O governador de São Paulo durante a cerimônia de posse na Alesp; Tarcísio é a favor da desestatização da SPA GOVERNADOR TARCÍSIO DE FREITAS Governador Tarcísio de Freitas na Assembleia Legislativa de SP (Alesp)

O atual ministro de Portos e Aeroportos do governo Lula, Márcio França, se mostrou resistente à desestatização. Independentemente da realização da privatização, o ministro promete a construção. “Vamos trabalhar para a ligação seca ser feita rapidamente e com recursos do Porto ou mesmo por uma Parceria Público Privada. Do jeito que o governo derrotado nas eleições propunha, vinculando a obra a uma concessão, as obras do túnel começariam daqui a 7 anos. Conosco será muito mais rápido!”.
O presidente da Delegacia Sindical do SEESP em Santos afirma que outras questões também interferem no processo. “A vontade política é o que comanda o país. Nem sempre a melhor técnica é a que vence”, declarou Álvaro.

Cidades envolvidas

O prefeito de Santos disse em entrevista ao portal Costa Norte que não é contra a desestatização. "Sempre questionei a velocidade e o modelo que estava sendo adotado pelo Governo Federal para a privatização. As cidades da Baixada Santista, especialmente aquelas que abrigam setores do porto, como Santos, Guarujá e Cubatão, precisam ser ouvidas sobre os impactos trazidos por essa atividade".

"O porto é parte da Baixada Santista, que é impactada pelo fluxo de caminhões no meio ambiente, turismo, segurança e emprego”, disse o prefeito Rogério Santos. “Agora, na nova gestão federal a cargo do ministro Márcio França, há um novo entendimento sobre os assuntos portuários, com maior foco na privatização de serviços como a dragagem e de terminais, mas mantendo-se o controle governamental da gestão.

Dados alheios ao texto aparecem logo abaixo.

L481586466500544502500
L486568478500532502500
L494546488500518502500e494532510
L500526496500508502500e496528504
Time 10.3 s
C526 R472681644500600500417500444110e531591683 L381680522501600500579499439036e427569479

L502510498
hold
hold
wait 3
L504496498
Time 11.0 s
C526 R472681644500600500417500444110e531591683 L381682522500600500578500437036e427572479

Márcio é da Baixada Santista e entende bem as demandas da região”.

Além do escoamento de produtos a granel , o porto também tem grande movimentação de containers TERMINAL DE CONTAINERS Visão aérea do terminal de containers (SPA)

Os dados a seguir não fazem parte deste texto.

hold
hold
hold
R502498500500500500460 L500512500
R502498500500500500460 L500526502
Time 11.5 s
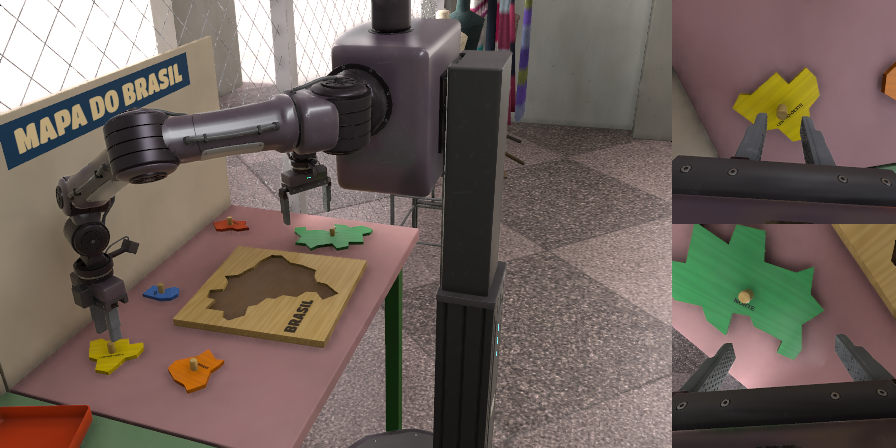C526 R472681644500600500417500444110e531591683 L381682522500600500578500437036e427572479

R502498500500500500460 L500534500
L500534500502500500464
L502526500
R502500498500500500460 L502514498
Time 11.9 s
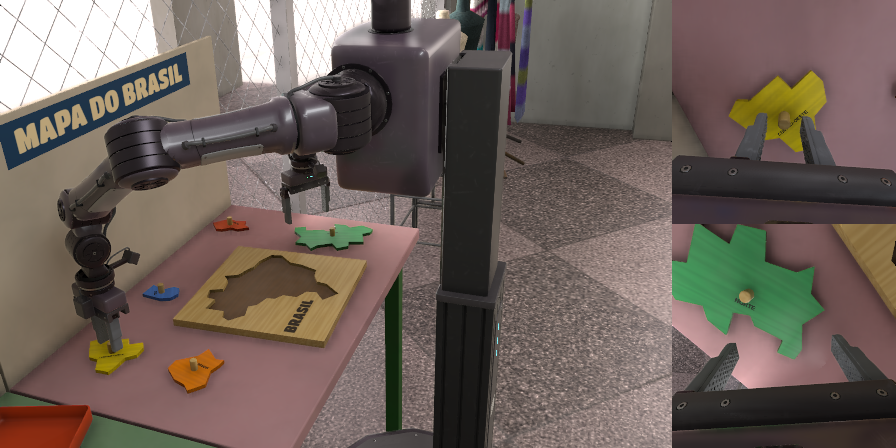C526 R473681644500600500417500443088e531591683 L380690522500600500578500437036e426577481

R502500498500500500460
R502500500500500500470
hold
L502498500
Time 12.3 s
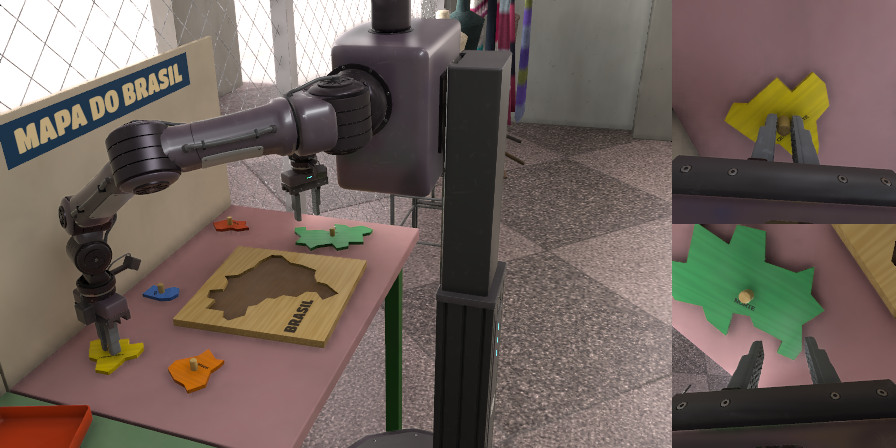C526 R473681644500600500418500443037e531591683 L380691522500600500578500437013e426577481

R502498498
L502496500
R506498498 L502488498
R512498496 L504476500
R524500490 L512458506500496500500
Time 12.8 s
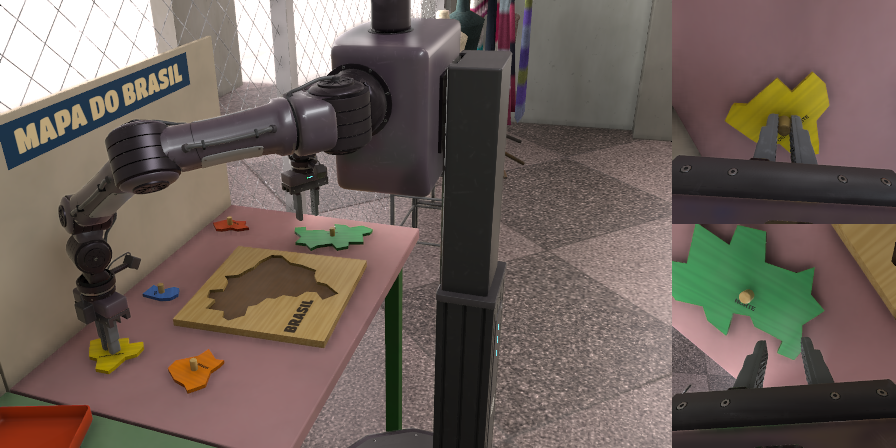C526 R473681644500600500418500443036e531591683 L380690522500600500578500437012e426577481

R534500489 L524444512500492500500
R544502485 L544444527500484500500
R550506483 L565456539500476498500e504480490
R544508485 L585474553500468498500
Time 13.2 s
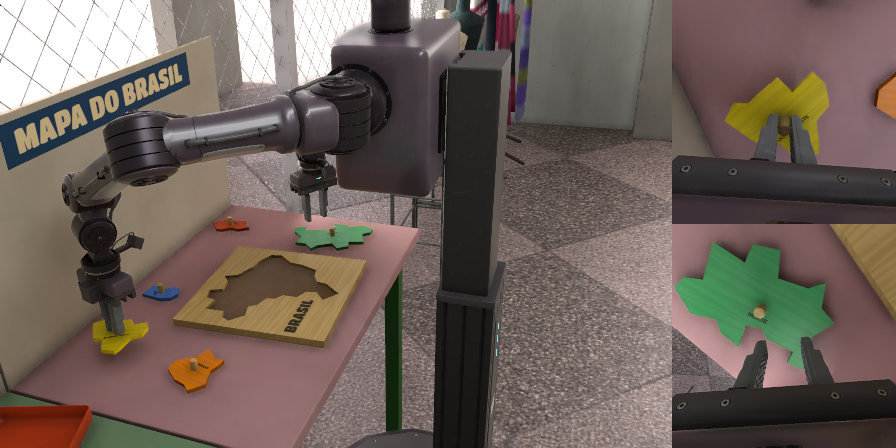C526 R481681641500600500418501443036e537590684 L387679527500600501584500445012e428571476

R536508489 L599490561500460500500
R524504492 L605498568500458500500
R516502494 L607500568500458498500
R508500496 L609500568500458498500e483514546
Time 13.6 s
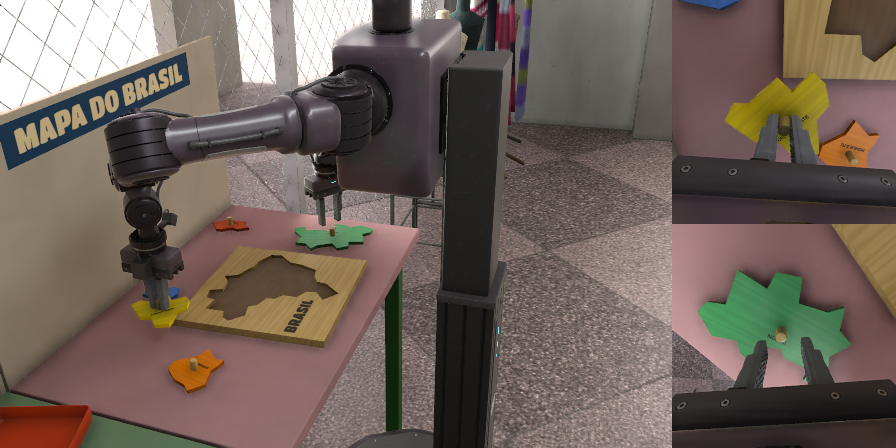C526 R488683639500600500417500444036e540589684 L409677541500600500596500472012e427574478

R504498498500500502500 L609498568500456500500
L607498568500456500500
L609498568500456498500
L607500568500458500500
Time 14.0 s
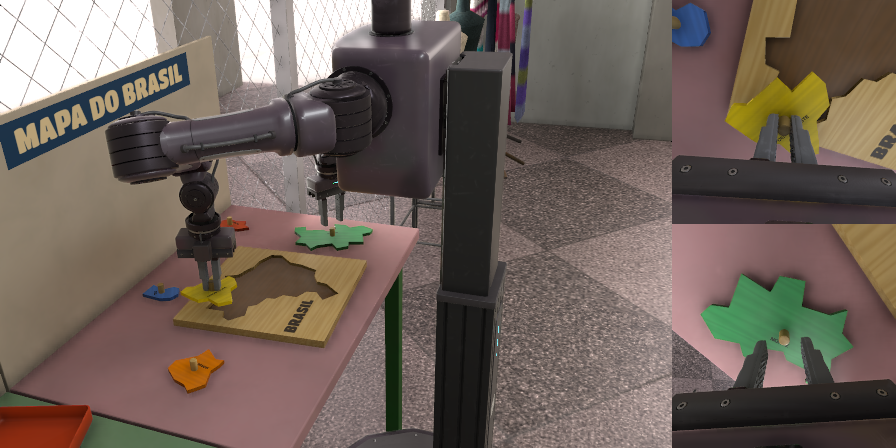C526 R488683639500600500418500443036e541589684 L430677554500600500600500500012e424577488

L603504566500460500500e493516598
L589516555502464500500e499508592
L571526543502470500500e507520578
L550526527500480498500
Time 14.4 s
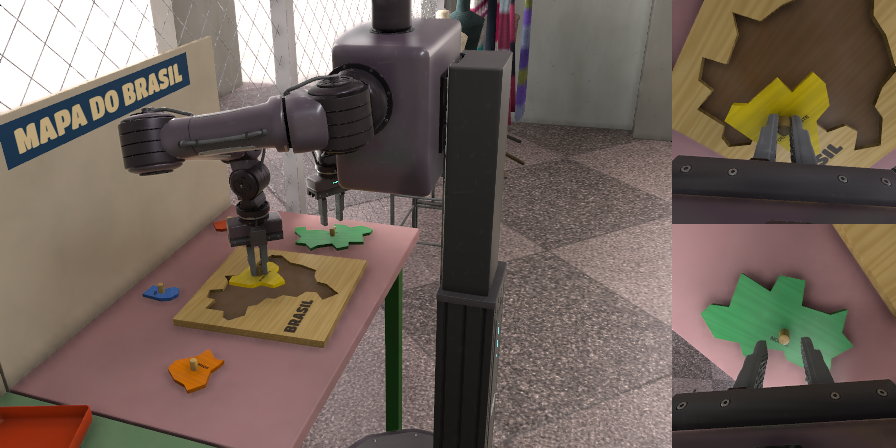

Valter Suman, prefeito do Guarujá acredita que toda a Baixada Santista anseia por uma solução para a ligação seca entre as duas cidades, o que acabou se traduzindo no projeto do túnel sob o canal do estuário.

“Temos um porto que é crucial para a balança comercial brasileira. O Governo Federal mantém o interesse em tirar esse estratégico projeto do papel, independentemente do formato de sua execução, e isso é extremamente positivo.
O fato novo é que agora temos o ministro Márcio França, que é daqui e conhece os reais benefícios que esse túnel trará tanto para a comunidade portuária quanto para a mobilidade dos moradores no dia a dia. No que depender do Município de Guarujá, estamos prontos a contribuir para viabilizar toda e qualquer iniciativa que caminhe nessa direção”, disse por e-mail a assessoria da prefeitura.

Deputados se manifestam

A jornalista e deputada federal reeleita Rosana Valle é uma das defensoras do projeto. No Twitter, Rosana cobrou ação do novo governo. “Espero que o túnel seja prioridade nesse governo. Não aguentamos mais ouvir tantos projetos sobre a ligação seca”, twittou a deputada.

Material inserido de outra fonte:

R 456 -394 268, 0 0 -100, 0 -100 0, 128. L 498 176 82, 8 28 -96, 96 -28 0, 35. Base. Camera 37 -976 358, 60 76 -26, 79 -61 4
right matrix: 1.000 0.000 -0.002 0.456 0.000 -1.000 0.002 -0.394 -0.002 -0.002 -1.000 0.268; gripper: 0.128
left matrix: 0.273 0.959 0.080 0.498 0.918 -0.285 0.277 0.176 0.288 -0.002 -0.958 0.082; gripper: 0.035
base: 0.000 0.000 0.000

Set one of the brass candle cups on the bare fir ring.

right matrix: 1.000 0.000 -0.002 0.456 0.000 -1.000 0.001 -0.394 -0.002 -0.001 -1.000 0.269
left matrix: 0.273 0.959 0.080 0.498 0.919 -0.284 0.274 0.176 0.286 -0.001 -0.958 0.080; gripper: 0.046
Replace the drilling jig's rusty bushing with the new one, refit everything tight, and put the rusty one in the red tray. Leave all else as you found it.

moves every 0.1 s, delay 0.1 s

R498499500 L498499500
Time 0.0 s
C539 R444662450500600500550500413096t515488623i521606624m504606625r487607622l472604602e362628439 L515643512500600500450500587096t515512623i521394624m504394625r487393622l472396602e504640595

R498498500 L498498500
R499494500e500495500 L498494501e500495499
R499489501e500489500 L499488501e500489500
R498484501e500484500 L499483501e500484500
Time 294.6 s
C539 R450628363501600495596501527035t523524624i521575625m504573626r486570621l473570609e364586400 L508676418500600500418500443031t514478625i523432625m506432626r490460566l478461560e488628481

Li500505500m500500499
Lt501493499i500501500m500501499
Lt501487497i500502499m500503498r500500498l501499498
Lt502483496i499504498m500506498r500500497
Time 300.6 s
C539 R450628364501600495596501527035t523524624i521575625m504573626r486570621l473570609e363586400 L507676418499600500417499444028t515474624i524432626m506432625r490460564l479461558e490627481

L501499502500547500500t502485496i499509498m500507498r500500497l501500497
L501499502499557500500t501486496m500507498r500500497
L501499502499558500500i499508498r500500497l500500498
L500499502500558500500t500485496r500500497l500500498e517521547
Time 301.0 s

O deputado federal Paulo Alexandre Barbosa destacou que os governos estadual e federal devem trabalhar juntos para que resultados efetivos sejam alcançados. "Vou trabalhar junto ao presidente e ao governador para tirarmos este tema (ligação seca) do papel” (sic), disse o ex-prefeito de Santos.


Iniciativa tem mobilização na internet

O site voudetunel.com.br é um exemplo do anseio pela obra entre os dois municípios. Diversas empresas, associações, entidades e sociedade civil estão engajadas em prol da construção. A página elenca uma série de benefícios na opção pelo túnel, além de literalmente ‘pedir’ ao internauta que navega pelo site a assinatura de uma petição.
Na capa do portal, um texto diz que para o projeto do túnel ‘sair do papel’ precisa do visitante do site, e até uma seção de ‘mitos e verdades’ mostra os porquês da importância do projeto.

Autoridade Portuária

Nós procuramos a Santos Port Authority (SPA) para comentar o caso, mas a assessoria de imprensa do órgão disse que se manifestaria após a escolha da nova diretoria da entidade.